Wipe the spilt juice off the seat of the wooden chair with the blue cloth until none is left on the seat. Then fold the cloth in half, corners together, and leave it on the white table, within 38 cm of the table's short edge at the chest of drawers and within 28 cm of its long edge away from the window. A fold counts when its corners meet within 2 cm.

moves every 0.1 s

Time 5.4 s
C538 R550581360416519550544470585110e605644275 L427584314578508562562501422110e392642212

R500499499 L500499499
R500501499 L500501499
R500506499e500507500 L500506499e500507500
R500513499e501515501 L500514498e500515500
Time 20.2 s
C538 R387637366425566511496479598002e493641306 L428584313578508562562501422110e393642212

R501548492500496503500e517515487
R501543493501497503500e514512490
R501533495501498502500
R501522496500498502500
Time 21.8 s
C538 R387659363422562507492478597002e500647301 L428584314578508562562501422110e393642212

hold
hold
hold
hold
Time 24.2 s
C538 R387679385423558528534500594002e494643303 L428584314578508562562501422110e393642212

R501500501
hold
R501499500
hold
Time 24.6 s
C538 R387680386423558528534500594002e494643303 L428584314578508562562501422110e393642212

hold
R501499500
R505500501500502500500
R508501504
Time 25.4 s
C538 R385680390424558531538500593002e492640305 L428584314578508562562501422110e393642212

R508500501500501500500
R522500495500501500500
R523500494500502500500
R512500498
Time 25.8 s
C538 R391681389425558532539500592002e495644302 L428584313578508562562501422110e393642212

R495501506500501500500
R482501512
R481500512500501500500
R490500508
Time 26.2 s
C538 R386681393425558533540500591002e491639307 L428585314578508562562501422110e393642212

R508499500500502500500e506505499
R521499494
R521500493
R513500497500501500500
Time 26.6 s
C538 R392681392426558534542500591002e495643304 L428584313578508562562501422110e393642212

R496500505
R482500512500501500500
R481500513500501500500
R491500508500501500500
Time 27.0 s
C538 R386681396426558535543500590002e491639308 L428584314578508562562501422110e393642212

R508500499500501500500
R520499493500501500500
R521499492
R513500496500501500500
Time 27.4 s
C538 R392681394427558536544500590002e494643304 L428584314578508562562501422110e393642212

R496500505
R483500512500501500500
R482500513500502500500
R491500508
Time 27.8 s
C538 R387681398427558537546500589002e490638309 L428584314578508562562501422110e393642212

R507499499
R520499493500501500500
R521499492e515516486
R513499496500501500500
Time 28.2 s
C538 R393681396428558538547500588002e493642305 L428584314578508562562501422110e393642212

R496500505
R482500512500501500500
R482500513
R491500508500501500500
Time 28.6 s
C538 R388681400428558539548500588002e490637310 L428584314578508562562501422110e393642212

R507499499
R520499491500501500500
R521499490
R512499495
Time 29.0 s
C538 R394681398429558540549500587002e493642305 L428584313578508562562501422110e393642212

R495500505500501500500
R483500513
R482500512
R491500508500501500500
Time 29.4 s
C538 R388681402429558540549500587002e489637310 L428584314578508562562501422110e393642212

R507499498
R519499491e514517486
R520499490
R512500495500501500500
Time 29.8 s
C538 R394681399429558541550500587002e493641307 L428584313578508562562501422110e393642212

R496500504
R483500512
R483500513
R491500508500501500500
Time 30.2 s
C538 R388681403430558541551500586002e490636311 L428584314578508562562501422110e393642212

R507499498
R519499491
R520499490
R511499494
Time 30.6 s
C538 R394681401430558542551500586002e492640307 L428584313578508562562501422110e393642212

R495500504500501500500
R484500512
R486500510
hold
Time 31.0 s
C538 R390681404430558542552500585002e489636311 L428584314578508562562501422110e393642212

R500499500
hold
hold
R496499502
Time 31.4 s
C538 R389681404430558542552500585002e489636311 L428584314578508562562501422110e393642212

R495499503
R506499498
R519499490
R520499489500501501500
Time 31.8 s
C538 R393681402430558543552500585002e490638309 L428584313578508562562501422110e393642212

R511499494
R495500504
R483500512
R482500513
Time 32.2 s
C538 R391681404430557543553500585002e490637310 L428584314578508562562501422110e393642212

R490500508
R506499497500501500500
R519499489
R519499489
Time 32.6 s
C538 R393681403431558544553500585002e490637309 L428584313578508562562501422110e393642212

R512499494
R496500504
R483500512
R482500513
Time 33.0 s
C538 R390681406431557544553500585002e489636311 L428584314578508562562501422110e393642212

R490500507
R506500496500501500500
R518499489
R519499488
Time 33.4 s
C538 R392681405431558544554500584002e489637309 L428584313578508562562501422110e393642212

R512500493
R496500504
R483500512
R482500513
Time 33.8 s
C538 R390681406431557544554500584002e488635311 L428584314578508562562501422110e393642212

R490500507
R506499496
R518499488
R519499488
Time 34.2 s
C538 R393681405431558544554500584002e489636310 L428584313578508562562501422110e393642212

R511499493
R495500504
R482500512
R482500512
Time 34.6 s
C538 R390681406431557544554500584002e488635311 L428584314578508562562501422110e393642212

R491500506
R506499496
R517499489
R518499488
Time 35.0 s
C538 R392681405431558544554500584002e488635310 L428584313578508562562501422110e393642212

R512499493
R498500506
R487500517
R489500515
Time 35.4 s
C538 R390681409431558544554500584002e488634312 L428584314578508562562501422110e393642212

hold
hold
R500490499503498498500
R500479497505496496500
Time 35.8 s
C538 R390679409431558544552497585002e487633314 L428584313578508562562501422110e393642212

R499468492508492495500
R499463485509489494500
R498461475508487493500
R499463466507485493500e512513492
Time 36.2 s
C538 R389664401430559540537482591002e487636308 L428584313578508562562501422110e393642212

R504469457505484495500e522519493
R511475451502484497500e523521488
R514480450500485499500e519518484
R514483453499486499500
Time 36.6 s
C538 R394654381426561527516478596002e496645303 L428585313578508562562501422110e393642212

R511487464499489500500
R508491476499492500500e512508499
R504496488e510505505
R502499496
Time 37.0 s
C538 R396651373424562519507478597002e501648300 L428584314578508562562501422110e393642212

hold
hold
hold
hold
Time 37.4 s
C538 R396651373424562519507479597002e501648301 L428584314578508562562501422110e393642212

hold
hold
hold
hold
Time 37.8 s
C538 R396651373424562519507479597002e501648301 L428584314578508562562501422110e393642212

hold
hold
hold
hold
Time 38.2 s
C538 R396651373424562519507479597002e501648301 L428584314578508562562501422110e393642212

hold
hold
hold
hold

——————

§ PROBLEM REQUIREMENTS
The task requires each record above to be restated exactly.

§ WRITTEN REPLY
Wipe the spilt juice off the seat of the wooden chair with the blue cloth until none is left on the seat. Then fold the cloth in half, corners together, and leave it on the white table, within 38 cm of the table's short edge at the chest of drawers and within 28 cm of its long edge away from the window. A fold counts when its corners meet within 2 cm.

moves every 0.1 s

Time 5.4 s
C538 R550581360416519550544470585110e605644275 L427584314578508562562501422110e392642212

R500499499 L500499499
R500501499 L500501499
R500506499e500507500 L500506499e500507500
R500513499e501515501 L500514498e500515500
Time 20.2 s
C538 R387637366425566511496479598002e493641306 L428584313578508562562501422110e393642212

R501548492500496503500e517515487
R501543493501497503500e514512490
R501533495501498502500
R501522496500498502500
Time 21.8 s
C538 R387659363422562507492478597002e500647301 L428584314578508562562501422110e393642212

hold
hold
hold
hold
Time 24.2 s
C538 R387679385423558528534500594002e494643303 L428584314578508562562501422110e393642212

R501500501
hold
R501499500
hold
Time 24.6 s
C538 R387680386423558528534500594002e494643303 L428584314578508562562501422110e393642212

hold
R501499500
R505500501500502500500
R508501504
Time 25.4 s
C538 R385680390424558531538500593002e492640305 L428584314578508562562501422110e393642212

R508500501500501500500
R522500495500501500500
R523500494500502500500
R512500498
Time 25.8 s
C538 R391681389425558532539500592002e495644302 L428584313578508562562501422110e393642212

R495501506500501500500
R482501512
R481500512500501500500
R490500508
Time 26.2 s
C538 R386681393425558533540500591002e491639307 L428585314578508562562501422110e393642212

R508499500500502500500e506505499
R521499494
R521500493
R513500497500501500500
Time 26.6 s
C538 R392681392426558534542500591002e495643304 L428584313578508562562501422110e393642212

R496500505
R482500512500501500500
R481500513500501500500
R491500508500501500500
Time 27.0 s
C538 R386681396426558535543500590002e491639308 L428584314578508562562501422110e393642212

R508500499500501500500
R520499493500501500500
R521499492
R513500496500501500500
Time 27.4 s
C538 R392681394427558536544500590002e494643304 L428584314578508562562501422110e393642212

R496500505
R483500512500501500500
R482500513500502500500
R491500508
Time 27.8 s
C538 R387681398427558537546500589002e490638309 L428584314578508562562501422110e393642212

R507499499
R520499493500501500500
R521499492e515516486
R513499496500501500500
Time 28.2 s
C538 R393681396428558538547500588002e493642305 L428584314578508562562501422110e393642212

R496500505
R482500512500501500500
R482500513
R491500508500501500500
Time 28.6 s
C538 R388681400428558539548500588002e490637310 L428584314578508562562501422110e393642212

R507499499
R520499491500501500500
R521499490
R512499495
Time 29.0 s
C538 R394681398429558540549500587002e493642305 L428584313578508562562501422110e393642212

R495500505500501500500
R483500513
R482500512
R491500508500501500500
Time 29.4 s
C538 R388681402429558540549500587002e489637310 L428584314578508562562501422110e393642212

R507499498
R519499491e514517486
R520499490
R512500495500501500500
Time 29.8 s
C538 R394681399429558541550500587002e493641307 L428584313578508562562501422110e393642212

R496500504
R483500512
R483500513
R491500508500501500500
Time 30.2 s
C538 R388681403430558541551500586002e490636311 L428584314578508562562501422110e393642212

R507499498
R519499491
R520499490
R511499494
Time 30.6 s
C538 R394681401430558542551500586002e492640307 L428584313578508562562501422110e393642212

R495500504500501500500
R484500512
R486500510
hold
Time 31.0 s
C538 R390681404430558542552500585002e489636311 L428584314578508562562501422110e393642212

R500499500
hold
hold
R496499502
Time 31.4 s
C538 R389681404430558542552500585002e489636311 L428584314578508562562501422110e393642212

R495499503
R506499498
R519499490
R520499489500501501500
Time 31.8 s
C538 R393681402430558543552500585002e490638309 L428584313578508562562501422110e393642212

R511499494
R495500504
R483500512
R482500513
Time 32.2 s
C538 R391681404430557543553500585002e490637310 L428584314578508562562501422110e393642212

R490500508
R506499497500501500500
R519499489
R519499489
Time 32.6 s
C538 R393681403431558544553500585002e490637309 L428584313578508562562501422110e393642212

R512499494
R496500504
R483500512
R482500513
Time 33.0 s
C538 R390681406431557544553500585002e489636311 L428584314578508562562501422110e393642212

R490500507
R506500496500501500500
R518499489
R519499488
Time 33.4 s
C538 R392681405431558544554500584002e489637309 L428584313578508562562501422110e393642212

R512500493
R496500504
R483500512
R482500513
Time 33.8 s
C538 R390681406431557544554500584002e488635311 L428584314578508562562501422110e393642212

R490500507
R506499496
R518499488
R519499488
Time 34.2 s
C538 R393681405431558544554500584002e489636310 L428584313578508562562501422110e393642212

R511499493
R495500504
R482500512
R482500512
Time 34.6 s
C538 R390681406431557544554500584002e488635311 L428584314578508562562501422110e393642212

R491500506
R506499496
R517499489
R518499488
Time 35.0 s
C538 R392681405431558544554500584002e488635310 L428584313578508562562501422110e393642212

R512499493
R498500506
R487500517
R489500515
Time 35.4 s
C538 R390681409431558544554500584002e488634312 L428584314578508562562501422110e393642212

hold
hold
R500490499503498498500
R500479497505496496500
Time 35.8 s
C538 R390679409431558544552497585002e487633314 L428584313578508562562501422110e393642212

R499468492508492495500
R499463485509489494500
R498461475508487493500
R499463466507485493500e512513492
Time 36.2 s
C538 R389664401430559540537482591002e487636308 L428584313578508562562501422110e393642212

R504469457505484495500e522519493
R511475451502484497500e523521488
R514480450500485499500e519518484
R514483453499486499500
Time 36.6 s
C538 R394654381426561527516478596002e496645303 L428585313578508562562501422110e393642212

R511487464499489500500
R508491476499492500500e512508499
R504496488e510505505
R502499496
Time 37.0 s
C538 R396651373424562519507478597002e501648300 L428584314578508562562501422110e393642212

hold
hold
hold
hold
Time 37.4 s
C538 R396651373424562519507479597002e501648301 L428584314578508562562501422110e393642212

hold
hold
hold
hold
Time 37.8 s
C538 R396651373424562519507479597002e501648301 L428584314578508562562501422110e393642212

hold
hold
hold
hold
Time 38.2 s
C538 R396651373424562519507479597002e501648301 L428584314578508562562501422110e393642212

hold
hold
hold
hold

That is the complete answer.